From the above we know elements of p2 take the form of 2x + 2y√-5
... but you haven't yet shown everything of that form is an element of p2.

As a general bit of advice, I find it a lot easier to work with generators rather than the entire ideal, or sometimes a basis for the ideal. To show p2 is contained in <2>, all you need to do is show that the generators of p2 are contained in <2>. Or to show that p2 = <2>, it's enough to show that some basis for p2 is also a basis for <2>.

Actually, the elements of p2 are sums of elements of that form.

... but you haven't yet shown everything of that form is an element of p2.
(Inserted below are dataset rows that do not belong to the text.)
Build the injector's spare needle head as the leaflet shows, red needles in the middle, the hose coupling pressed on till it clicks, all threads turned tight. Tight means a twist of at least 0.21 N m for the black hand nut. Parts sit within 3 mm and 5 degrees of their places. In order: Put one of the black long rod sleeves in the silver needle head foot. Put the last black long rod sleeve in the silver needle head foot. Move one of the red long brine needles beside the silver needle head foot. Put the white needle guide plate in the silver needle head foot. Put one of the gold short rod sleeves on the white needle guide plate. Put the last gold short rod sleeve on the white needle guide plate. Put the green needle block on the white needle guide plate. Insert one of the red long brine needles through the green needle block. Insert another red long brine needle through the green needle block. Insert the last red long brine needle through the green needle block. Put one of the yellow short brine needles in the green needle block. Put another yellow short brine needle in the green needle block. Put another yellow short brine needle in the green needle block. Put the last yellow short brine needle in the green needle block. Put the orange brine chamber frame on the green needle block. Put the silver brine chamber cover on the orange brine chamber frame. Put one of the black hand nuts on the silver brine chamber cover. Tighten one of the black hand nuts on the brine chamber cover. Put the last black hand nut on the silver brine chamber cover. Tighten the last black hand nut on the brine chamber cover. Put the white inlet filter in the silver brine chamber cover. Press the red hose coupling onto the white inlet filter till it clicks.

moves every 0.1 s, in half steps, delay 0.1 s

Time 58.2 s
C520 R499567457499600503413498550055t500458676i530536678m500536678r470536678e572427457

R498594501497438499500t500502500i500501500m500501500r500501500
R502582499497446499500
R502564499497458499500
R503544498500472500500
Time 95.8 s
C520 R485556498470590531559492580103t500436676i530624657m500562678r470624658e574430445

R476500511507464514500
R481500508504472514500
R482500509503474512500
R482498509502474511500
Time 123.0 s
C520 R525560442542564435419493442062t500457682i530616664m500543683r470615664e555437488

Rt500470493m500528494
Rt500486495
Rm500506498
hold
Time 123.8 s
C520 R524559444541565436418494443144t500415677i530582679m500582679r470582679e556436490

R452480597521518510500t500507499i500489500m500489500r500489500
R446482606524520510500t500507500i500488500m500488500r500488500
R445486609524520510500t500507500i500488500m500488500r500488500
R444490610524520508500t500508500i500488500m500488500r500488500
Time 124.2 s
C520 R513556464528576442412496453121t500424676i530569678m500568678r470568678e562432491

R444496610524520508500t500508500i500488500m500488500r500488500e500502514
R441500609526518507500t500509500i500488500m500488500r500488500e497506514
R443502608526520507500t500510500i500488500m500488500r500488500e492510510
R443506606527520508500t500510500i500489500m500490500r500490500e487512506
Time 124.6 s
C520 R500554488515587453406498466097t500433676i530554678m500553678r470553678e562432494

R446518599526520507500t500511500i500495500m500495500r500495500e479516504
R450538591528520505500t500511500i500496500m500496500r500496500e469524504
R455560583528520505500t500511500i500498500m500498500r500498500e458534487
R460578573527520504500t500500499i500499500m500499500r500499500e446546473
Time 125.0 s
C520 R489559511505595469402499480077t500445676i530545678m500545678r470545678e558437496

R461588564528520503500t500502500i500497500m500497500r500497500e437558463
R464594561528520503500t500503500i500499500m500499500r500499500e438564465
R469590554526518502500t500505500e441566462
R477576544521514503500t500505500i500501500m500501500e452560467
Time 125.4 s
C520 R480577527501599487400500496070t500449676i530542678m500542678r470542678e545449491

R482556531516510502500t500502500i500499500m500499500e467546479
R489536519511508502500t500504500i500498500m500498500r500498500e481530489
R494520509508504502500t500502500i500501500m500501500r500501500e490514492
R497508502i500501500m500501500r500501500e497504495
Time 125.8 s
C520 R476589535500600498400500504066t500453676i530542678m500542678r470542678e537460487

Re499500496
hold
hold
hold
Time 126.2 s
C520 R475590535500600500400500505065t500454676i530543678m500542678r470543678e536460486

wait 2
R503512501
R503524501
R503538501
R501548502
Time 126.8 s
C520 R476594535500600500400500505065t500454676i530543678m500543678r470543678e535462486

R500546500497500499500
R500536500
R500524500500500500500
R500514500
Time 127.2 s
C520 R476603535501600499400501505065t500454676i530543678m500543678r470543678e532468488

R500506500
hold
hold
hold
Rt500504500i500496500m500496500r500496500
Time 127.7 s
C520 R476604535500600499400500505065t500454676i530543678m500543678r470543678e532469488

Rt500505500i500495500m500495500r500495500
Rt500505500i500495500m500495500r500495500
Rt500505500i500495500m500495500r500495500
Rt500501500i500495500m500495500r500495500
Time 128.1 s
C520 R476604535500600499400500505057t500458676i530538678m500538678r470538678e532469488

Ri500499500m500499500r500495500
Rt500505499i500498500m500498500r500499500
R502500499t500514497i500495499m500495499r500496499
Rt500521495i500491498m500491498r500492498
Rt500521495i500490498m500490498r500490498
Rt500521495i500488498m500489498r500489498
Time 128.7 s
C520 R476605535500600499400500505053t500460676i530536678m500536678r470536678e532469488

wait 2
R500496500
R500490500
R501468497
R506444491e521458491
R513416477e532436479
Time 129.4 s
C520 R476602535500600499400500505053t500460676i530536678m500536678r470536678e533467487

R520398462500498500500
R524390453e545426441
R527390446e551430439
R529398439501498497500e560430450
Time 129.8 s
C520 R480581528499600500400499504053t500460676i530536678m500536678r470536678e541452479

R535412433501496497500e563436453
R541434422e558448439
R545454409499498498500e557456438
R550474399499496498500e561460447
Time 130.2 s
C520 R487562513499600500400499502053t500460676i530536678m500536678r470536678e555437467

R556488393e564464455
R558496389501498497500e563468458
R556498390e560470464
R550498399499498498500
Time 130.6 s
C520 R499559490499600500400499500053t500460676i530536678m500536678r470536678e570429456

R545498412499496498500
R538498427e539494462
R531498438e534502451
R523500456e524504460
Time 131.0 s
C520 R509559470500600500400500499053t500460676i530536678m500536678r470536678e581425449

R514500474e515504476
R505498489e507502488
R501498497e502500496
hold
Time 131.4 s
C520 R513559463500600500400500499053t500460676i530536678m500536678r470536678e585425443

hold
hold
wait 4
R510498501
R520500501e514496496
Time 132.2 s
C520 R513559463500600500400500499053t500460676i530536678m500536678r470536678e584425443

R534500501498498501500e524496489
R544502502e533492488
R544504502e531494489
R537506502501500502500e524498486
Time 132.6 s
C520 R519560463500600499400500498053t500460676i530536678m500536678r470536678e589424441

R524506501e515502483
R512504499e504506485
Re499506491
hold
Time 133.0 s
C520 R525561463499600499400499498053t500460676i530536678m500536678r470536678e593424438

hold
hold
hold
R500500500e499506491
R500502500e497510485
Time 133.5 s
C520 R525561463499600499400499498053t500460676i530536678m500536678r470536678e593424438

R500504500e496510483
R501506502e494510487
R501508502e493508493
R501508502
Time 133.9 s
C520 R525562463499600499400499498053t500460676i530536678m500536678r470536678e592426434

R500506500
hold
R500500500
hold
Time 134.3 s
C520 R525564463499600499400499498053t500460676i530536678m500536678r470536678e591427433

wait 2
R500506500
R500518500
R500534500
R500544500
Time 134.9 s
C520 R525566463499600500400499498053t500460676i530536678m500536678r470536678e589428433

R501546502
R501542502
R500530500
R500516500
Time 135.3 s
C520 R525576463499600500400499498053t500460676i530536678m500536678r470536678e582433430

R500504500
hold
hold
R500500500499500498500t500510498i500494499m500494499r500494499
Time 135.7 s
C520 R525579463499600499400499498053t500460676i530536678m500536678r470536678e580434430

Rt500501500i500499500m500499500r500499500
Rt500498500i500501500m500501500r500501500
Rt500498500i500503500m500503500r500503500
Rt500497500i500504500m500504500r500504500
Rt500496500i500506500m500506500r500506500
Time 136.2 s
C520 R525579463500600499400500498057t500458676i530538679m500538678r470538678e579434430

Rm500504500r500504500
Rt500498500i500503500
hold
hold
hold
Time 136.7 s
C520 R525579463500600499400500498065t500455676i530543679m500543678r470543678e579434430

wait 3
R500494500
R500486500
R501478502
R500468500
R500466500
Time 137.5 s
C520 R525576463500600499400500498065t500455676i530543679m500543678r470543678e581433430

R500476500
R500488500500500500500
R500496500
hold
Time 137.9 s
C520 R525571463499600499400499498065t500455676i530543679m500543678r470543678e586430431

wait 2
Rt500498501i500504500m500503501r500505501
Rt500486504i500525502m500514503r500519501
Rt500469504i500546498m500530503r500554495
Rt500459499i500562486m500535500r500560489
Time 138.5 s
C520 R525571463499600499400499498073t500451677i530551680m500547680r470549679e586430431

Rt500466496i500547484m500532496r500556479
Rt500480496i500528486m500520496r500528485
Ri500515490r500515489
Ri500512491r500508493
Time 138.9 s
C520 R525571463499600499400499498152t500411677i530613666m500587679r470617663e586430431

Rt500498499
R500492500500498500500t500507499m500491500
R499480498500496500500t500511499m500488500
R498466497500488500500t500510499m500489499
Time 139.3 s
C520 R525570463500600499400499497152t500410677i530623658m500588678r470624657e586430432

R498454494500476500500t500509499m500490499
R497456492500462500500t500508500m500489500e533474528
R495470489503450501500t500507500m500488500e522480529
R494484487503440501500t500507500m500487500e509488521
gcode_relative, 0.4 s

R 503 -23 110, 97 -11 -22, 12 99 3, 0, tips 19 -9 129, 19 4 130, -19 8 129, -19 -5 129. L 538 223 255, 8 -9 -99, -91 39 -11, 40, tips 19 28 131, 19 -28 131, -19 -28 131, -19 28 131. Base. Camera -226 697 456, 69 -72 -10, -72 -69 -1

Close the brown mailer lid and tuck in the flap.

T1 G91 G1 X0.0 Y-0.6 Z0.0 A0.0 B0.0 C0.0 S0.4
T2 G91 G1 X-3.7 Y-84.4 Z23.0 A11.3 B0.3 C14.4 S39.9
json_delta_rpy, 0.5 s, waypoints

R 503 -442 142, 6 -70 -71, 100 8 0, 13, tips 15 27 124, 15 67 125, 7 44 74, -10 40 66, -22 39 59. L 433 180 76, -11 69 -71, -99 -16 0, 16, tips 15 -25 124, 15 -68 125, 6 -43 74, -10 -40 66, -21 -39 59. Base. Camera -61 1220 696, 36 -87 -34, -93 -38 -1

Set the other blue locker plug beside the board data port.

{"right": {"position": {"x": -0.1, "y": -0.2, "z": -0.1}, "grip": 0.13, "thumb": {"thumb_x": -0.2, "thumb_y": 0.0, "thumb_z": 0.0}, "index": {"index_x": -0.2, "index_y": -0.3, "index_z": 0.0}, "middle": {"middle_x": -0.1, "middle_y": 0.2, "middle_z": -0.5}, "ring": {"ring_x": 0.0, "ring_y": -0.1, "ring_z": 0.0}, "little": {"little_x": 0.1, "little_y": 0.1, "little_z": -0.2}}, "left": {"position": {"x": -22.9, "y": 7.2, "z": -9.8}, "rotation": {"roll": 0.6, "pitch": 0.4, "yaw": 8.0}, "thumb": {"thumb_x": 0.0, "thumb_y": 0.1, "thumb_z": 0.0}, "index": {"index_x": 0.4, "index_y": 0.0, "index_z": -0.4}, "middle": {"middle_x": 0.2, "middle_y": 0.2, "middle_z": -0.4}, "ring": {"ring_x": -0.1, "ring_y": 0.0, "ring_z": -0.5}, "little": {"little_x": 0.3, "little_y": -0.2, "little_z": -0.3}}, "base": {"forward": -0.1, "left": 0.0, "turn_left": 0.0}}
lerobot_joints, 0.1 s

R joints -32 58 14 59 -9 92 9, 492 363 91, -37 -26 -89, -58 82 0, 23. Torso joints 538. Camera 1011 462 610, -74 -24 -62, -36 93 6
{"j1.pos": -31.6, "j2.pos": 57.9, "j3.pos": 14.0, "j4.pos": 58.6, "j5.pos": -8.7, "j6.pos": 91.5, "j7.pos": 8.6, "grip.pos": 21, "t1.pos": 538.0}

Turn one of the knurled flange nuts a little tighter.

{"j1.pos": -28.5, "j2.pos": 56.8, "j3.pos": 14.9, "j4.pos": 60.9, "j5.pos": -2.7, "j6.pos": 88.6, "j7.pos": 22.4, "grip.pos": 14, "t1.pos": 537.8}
As a general bit of advice, I find it a lot easier to work with generators rather than the entire ideal, or sometimes a basis for the ideal. To show p2 is contained in <2>, all you need to do is show that the generators of p2 are contained in <2>. Or to show that p2 = <2>, it's enough to show that some basis for p2 is also a basis for <2>.
Ah ok, I'm not really sure how to work with the generators though.

I assume you mean something like

<2 , 1+ rt(-5)> = <4, 4(1+rt(-5)), 4> =<2>

Which I know its probably wrong but you get the idea. Can you give me a general rule on how to multiply together

<a, b + rt(c)><d, e + rt(c)>

please? It might help me do the others too.